The Colonial Secretary (Mr. J. D. Connolly) stated that a batch of aborigines consisting of seven males and 45 females are about to be discharged from the Lock hospitals at Bernier and Dorre Islands, cured of the disease which necessitated their segregation. They will be sent back to their districts, principally Wyndnam and Derby, by the steamer Koombana this week.
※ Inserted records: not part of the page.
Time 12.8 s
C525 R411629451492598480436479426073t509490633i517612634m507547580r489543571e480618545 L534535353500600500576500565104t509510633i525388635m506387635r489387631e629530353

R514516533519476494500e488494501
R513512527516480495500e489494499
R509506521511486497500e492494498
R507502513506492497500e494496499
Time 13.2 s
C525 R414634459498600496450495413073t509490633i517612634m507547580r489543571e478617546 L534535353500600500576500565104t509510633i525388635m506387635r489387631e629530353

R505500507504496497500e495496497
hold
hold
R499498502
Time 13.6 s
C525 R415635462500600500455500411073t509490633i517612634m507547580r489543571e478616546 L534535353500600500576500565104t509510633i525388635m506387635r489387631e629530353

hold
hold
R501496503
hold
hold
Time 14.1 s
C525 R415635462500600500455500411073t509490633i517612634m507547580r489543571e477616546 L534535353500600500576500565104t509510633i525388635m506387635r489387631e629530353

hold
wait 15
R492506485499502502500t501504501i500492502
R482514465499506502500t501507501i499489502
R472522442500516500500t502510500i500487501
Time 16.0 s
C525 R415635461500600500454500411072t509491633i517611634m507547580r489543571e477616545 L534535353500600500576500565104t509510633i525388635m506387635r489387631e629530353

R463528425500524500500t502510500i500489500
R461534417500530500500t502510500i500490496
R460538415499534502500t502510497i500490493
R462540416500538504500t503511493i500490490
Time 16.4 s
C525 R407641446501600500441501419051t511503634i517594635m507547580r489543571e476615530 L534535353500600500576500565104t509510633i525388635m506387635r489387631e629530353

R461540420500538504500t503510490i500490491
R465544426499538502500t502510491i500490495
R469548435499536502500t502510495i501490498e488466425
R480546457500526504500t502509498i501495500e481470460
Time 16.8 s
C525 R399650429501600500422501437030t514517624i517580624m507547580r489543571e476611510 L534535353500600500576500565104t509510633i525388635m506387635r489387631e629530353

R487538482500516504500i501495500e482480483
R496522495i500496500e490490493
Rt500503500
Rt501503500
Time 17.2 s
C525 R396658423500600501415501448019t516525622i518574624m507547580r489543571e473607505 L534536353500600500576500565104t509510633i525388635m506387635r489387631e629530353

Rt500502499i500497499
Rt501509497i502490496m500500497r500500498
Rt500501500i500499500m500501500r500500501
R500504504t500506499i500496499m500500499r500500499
The Minister explained that this would be the second lot of cured natives discharged from the hospitals. It had been found that they responded more readily to surgical than medical treatment. The surgical ward at Dorre Island had been completed, and was now in working order, and the surgical ward at Bernier leland was in course of construction Mr. Connolly expressed the opinion that the result was highly satisfactory, and amply justified the belief that the natives could be cured.
AB notes:
It is explicitly stated here that this group of 7 men and 45 women is the second repatriation from the island hospitals. But the first repatriation was in February 1910, and Mjoberg in his Bland Vilda Djur och Folk i Australien claims that a group of cured patients joined Koombana at Carnarvon on his voyage north in September/October 1910. Unlikely to be sorted out.